Compared to traditional ice creams, the greater concentrations of specific volatile organic compounds were described as “grassy.”
“What stands out about this study is the versatility of extra virgin olive oil,” Simon Poole, a physician and nutrition instructor for the Olive Oil Times Sommelier Certification Program, told Olive Oil Times.
“It is a functional food and can be added to other foods to become an innovative part of food cultures,” he added. “This can help people enjoy foods found in a traditional Western diet and experience some of the health outcomes associated with extra virgin olive oil.”
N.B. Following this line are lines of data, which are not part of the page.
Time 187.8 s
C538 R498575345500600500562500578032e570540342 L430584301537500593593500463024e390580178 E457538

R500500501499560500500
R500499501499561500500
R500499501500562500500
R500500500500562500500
“The term you’ll hear is ‘polyphenol.’ These compounds are considered most important for their extraordinary impact, specifically their antioxidant and anti-inflammatory benefits,” Poole said.
A few examples illustrate the positive effects of extra virgin olive oil. Just two tablespoons of olive oil each day is correlated with a 44 percent reduction in rates of heart disease.
Regular consumption of olive oil reduces the risk of diabetes by between 50 and 80 percent, varying in the populations studied. Additionally, regular consumption of olive oil is associated with a 40 percent relative reduction in the risk of strokes.
“The purpose of this experiment was to see if an ‘ice cream-like’ product that used extra virgin olive oil in place of the milk fat found in traditional ice cream would have an acceptable taste,” Mary Flynn, an associate professor of medicine at the Miriam Hospital and Brown University, told Olive Oil Times.
“The results showed that not only was the taste acceptable, but the chocolate version was also found to taste the same as the traditional version made with milk fat,” added Flynn, who founded the Olive Oil Health Initiative at Brown University.
Poole advised, “Using olive oil as an ingredient in ice cream offers consumers a wonderful way to explore the flavors and benefits of olive oil.”
However, he added that extra virgin olive oil is just one component of the Mediterranean diet which also encourages regular consumption of fruits, vegetables, legumes and nuts, among other ingredients.
“While ice cream is part of many food cultures, it is best to consider it a treat,” Poole said. “Don’t let a treat distract you from understanding the power of polyphenols and the crucial role of extra virgin olive oil. The real power of olive oil is using it with healthy vegetables, drizzling it on foods, and consuming it as a core part of the daily diet.”
“I’m hopeful that people can explore the tastes and benefits of extra virgin olive oil, and this may be a doorway to fully embracing the real Mediterranean diet lifestyle,” he added.
For consumers looking to experiment in their homes, the Vegconomist identifies Wildgood as “the world’s first plant-based ice cream made with extra virgin olive oil.”
The ice cream contains 2 grams of saturated fat per serving and is reported to have 40 percent fewer calories than leading dairy ice cream brands.
“The study showed that phenols found naturally in extra virgin olive oil were shown to be present, indicating the olive oil version would provide the same health benefits that are found in all extra virgin olive oil,” Flynn said.
“While traditional ice cream would not be labeled ‘unhealthy’ except where excessive consumption led to weight gain, having an alternative product that would provide the health benefits found in extra virgin olive oil would be a welcome addition to the desserts currently available,” she added.
On a personal note, Poole said, “I love ice cream. It’s a sugary treat. I often enjoy it by calling it ‘gelato’ to make it seem delicious and healthy.”
“Many traditional ice cream producers create ice creams that are highly processed, use emulsifiers, and contain additives,” Poole added. “While we are seeing food producers use olive oil as an addition to a product, it’s vital to look at all the ingredients.”
“Just like Starbucks introduced olive oil in coffee drinks, it’s important not to lose sight that these are nice treats,” he concluded. “Yet, do not confuse these as a substitute for using 30 to 50 milliliters of olive oil in daily food preparation for a healthy Mediterranean diet.”